Master's defense: Love Pettersson

Exploring near-term quantum applications with graph states from quantum emitters

Abstract: 

The heart of this thesis is comprised of a spin-photon interface which can deterministically generate graph states. With this interface we explore the class of graph states available up to eight photons. Further, we construct a realistic error model accounting for its infidelities, which are directly linked to experimental parameters. With the error model, we explore three different quantum algorithms and two error correction applications that can be implement on the available graph states.

 More in detail, we analyse Grover’s search and Deutsch’s algorithm implemented on four qubit graph states. Furthermore, we also describe a variational quantum eigensolver (VQE) which can be implement with the interface, and simulate its performance on a few-qubit experiment. Moreover, we study error-protected measurements of logical qubits, including both Pauli errors and photon loss. This error-protection is investigated in the context of two potentially near term applications: (1) Reading out the spin using graph codes, (2) a BB84 protocol using graph codes instead of single photons.

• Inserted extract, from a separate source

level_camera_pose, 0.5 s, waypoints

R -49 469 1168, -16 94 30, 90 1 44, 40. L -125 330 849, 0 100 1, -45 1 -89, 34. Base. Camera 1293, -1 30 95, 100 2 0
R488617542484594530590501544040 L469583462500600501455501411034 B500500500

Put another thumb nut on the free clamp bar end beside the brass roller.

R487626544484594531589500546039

 From our analysis we identify that Grover’s and Deutsch’s algorithms show significant resilience to errors present in the system, while the VQE protocol appears more susceptible. We then also identify various quantum error-correcting states that can provide noise-suppression, both for losses and Pauli errors, for realistic noises in quantum emitters. These results provide a class of protocols that could enable interesting quantum experiments and applications in near-term spin-photon quantum hardware.